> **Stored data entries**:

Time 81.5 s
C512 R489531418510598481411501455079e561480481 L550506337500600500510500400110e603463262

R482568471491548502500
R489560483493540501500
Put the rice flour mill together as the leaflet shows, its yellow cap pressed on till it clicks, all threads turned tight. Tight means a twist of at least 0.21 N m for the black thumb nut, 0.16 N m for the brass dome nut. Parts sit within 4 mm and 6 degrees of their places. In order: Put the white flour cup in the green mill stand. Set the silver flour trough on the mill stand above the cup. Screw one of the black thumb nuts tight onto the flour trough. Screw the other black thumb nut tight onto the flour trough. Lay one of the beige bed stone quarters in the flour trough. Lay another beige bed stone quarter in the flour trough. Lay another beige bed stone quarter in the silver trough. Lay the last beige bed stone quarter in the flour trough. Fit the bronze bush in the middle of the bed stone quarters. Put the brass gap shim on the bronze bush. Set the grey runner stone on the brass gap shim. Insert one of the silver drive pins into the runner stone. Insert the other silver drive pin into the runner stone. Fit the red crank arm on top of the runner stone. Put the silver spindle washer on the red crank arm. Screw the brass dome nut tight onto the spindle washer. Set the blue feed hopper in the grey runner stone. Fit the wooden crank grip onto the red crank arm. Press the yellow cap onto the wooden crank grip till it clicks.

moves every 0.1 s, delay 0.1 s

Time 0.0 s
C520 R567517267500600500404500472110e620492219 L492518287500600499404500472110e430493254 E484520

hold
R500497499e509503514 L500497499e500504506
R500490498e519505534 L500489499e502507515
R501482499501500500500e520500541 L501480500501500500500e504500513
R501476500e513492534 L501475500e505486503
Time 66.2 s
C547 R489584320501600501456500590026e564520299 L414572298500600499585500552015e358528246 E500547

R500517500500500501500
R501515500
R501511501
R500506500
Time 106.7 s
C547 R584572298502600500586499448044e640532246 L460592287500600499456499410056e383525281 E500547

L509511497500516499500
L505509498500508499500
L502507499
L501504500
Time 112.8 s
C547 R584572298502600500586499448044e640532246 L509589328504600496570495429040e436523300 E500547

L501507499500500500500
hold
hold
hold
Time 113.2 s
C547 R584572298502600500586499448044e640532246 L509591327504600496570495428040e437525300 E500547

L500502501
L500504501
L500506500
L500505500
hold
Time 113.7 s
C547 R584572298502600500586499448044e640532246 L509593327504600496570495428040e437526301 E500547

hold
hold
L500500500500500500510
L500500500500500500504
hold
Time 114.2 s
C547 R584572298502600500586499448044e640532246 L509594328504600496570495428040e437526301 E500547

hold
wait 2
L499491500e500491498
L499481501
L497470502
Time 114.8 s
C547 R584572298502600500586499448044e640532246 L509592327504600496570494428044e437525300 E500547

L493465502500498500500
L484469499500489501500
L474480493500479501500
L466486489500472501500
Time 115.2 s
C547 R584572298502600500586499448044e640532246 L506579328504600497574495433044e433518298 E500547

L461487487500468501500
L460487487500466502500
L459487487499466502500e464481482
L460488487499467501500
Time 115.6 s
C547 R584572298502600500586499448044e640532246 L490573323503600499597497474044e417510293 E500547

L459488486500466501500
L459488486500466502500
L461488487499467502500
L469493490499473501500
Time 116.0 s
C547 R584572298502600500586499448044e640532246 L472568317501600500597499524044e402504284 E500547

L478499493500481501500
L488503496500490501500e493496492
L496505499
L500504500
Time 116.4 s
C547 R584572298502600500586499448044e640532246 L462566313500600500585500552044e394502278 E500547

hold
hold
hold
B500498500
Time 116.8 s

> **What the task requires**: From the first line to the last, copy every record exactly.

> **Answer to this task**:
Time 81.5 s
C512 R489531418510598481411501455079e561480481 L550506337500600500510500400110e603463262

R482568471491548502500
R489560483493540501500
Put the rice flour mill together as the leaflet shows, its yellow cap pressed on till it clicks, all threads turned tight. Tight means a twist of at least 0.21 N m for the black thumb nut, 0.16 N m for the brass dome nut. Parts sit within 4 mm and 6 degrees of their places. In order: Put the white flour cup in the green mill stand. Set the silver flour trough on the mill stand above the cup. Screw one of the black thumb nuts tight onto the flour trough. Screw the other black thumb nut tight onto the flour trough. Lay one of the beige bed stone quarters in the flour trough. Lay another beige bed stone quarter in the flour trough. Lay another beige bed stone quarter in the silver trough. Lay the last beige bed stone quarter in the flour trough. Fit the bronze bush in the middle of the bed stone quarters. Put the brass gap shim on the bronze bush. Set the grey runner stone on the brass gap shim. Insert one of the silver drive pins into the runner stone. Insert the other silver drive pin into the runner stone. Fit the red crank arm on top of the runner stone. Put the silver spindle washer on the red crank arm. Screw the brass dome nut tight onto the spindle washer. Set the blue feed hopper in the grey runner stone. Fit the wooden crank grip onto the red crank arm. Press the yellow cap onto the wooden crank grip till it clicks.

moves every 0.1 s, delay 0.1 s

Time 0.0 s
C520 R567517267500600500404500472110e620492219 L492518287500600499404500472110e430493254 E484520

hold
R500497499e509503514 L500497499e500504506
R500490498e519505534 L500489499e502507515
R501482499501500500500e520500541 L501480500501500500500e504500513
R501476500e513492534 L501475500e505486503
Time 66.2 s
C547 R489584320501600501456500590026e564520299 L414572298500600499585500552015e358528246 E500547

R500517500500500501500
R501515500
R501511501
R500506500
Time 106.7 s
C547 R584572298502600500586499448044e640532246 L460592287500600499456499410056e383525281 E500547

L509511497500516499500
L505509498500508499500
L502507499
L501504500
Time 112.8 s
C547 R584572298502600500586499448044e640532246 L509589328504600496570495429040e436523300 E500547

L501507499500500500500
hold
hold
hold
Time 113.2 s
C547 R584572298502600500586499448044e640532246 L509591327504600496570495428040e437525300 E500547

L500502501
L500504501
L500506500
L500505500
hold
Time 113.7 s
C547 R584572298502600500586499448044e640532246 L509593327504600496570495428040e437526301 E500547

hold
hold
L500500500500500500510
L500500500500500500504
hold
Time 114.2 s
C547 R584572298502600500586499448044e640532246 L509594328504600496570495428040e437526301 E500547

hold
wait 2
L499491500e500491498
L499481501
L497470502
Time 114.8 s
C547 R584572298502600500586499448044e640532246 L509592327504600496570494428044e437525300 E500547

L493465502500498500500
L484469499500489501500
L474480493500479501500
L466486489500472501500
Time 115.2 s
C547 R584572298502600500586499448044e640532246 L506579328504600497574495433044e433518298 E500547

L461487487500468501500
L460487487500466502500
L459487487499466502500e464481482
L460488487499467501500
Time 115.6 s
C547 R584572298502600500586499448044e640532246 L490573323503600499597497474044e417510293 E500547

L459488486500466501500
L459488486500466502500
L461488487499467502500
L469493490499473501500
Time 116.0 s
C547 R584572298502600500586499448044e640532246 L472568317501600500597499524044e402504284 E500547

L478499493500481501500
L488503496500490501500e493496492
L496505499
L500504500
Time 116.4 s
C547 R584572298502600500586499448044e640532246 L462566313500600500585500552044e394502278 E500547

hold
hold
hold
B500498500
Time 116.8 s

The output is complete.